—Matthieu, voy a casarme con ese hombre. Cuanto antes. Es una necesidad imperiosa.
Fruncí el entrecejo y me olí algo raro. Entonces la repasé de arriba abajo.
—¿Estás embarazada? —pregunté, y ella se sonrojó, asintiendo—. ¡Dios mío! —exclamé asombrado; era lo último que habría esperado de ella—. ¿Te importaría decirme quién es el padre?
—Será mejor que no lo sepas.
—¡Pues tengo derecho a saberlo! —grité. La idea de que otro hombre hubiera preñado a mi mujer me resultaba insoportable—. Sea quien sea, ¡juro que lo mataré!
—¿Por qué? Tú me engañaste, nos separamos, y llevamos así tres años. Tengo ganas de pasar página. Estoy enamorada. ¿Tanto te cuesta entenderlo?
Al mirar por encima de su hombro divisé una fotografía de marco dorado sobre la mesa; un apuesto joven de cabello oscuro abrazaba a Céline, y ambos sonreían felices a la cámara. Me acerqué y cogí la foto; al reconocer al hombre se me paró el corazón.
—No puede ser…
Céline se encogió de hombros.
—Lo siento, Matthieu. Nos hicimos muy amigos y… de repente nos enamoramos.
—Eso salta a la vista. No sé qué decirte, Céline. Claro que te concedo el divorcio.

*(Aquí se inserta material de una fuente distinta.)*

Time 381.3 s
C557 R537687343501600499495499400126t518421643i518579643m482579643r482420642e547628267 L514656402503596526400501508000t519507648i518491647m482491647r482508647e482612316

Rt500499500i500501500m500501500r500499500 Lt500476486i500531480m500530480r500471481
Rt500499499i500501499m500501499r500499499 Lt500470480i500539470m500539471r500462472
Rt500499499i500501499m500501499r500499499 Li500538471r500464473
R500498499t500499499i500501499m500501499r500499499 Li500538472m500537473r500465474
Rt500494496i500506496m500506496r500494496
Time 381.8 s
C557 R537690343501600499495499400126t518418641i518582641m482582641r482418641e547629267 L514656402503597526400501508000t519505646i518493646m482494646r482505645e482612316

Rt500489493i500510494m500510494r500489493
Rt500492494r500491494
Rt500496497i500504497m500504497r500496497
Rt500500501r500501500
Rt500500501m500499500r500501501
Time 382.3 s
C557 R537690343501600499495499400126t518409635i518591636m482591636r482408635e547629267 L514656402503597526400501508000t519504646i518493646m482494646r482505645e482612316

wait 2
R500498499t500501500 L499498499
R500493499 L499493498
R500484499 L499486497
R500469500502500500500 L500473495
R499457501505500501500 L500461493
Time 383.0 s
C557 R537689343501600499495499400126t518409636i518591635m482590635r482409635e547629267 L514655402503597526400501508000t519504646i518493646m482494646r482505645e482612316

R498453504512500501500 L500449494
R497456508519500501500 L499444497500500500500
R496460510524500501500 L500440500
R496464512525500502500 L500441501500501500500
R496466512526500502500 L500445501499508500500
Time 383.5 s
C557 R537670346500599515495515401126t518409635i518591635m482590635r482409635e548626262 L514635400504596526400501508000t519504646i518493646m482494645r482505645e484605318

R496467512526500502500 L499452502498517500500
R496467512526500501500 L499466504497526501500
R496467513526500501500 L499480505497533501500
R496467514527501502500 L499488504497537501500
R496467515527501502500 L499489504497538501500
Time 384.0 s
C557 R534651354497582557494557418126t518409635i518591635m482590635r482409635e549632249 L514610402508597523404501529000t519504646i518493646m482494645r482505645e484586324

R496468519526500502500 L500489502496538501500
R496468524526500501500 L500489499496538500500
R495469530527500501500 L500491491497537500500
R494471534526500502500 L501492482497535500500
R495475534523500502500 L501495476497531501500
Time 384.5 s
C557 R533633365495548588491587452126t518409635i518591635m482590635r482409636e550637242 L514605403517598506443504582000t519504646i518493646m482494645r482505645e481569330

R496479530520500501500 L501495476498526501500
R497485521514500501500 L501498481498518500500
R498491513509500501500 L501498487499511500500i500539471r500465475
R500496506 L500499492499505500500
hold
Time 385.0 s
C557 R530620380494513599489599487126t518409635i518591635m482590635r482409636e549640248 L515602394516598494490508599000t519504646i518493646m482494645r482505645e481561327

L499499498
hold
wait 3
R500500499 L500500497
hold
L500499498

Coloqué la foto sobre la mesa y abandoné la habitación. Poco tiempo después nos divorciamos, y siete meses más tarde me enteré de que Céline había dado a luz un niño. No había pasado ni medio año cuando descubrí el nombre de mi sobrino en una lista de bajas de la guerra de los Bóers (al ser ciudadano británico lo habían llamado a filas) y me pregunté si Céline conseguiría salir adelante sola. Me habría puesto en contacto con ella si no hubiese sido porque entonces mi vida había dado un vuelco inesperado. De todos modos, a veces no conviene resucitar el pasado.
En el trabajo todo cambió más deprisa de lo que hubiera deseado. De pronto me encontré en una posición de responsabilidad, cosa que siempre había rehuido, y mi sencilla y solitaria vida se vio completamente alterada. Dos ex esposas de James se presentaron en el funeral vestidas de luto; ninguna soltó una lágrima ni asistió al posterior velatorio, pero parecían confabuladas, lo que no dejaba de ser raro en dos personas que se habían pasado la vida disputándose el dinero de su ex marido y que habían dejado de cobrar la pensión tan de repente. Asistieron también algunos hijos, si bien brillaron por su ausencia aquellos que se habían distanciado de James en los últimos años. En la iglesia pronuncié unas palabras en recuerdo del fallecido, mencionando su extraordinaria profesionalidad y su perfeccionismo en el trabajo, íbamos a echarlo de menos, agregué, y yo personalmente añoraría su amistad. Fui todo lo breve y conciso que pude, pues me sentía un hipócrita al recordar las circunstancias de la muerte del antiguo director gerente, las cuales, obviamente, debía mantener en secreto. Alan hizo acto de presencia, visiblemente nervioso. En cuanto a P. W., se había marchado a su casa en el sur de Francia no sin antes dar poderes a su hija Caroline.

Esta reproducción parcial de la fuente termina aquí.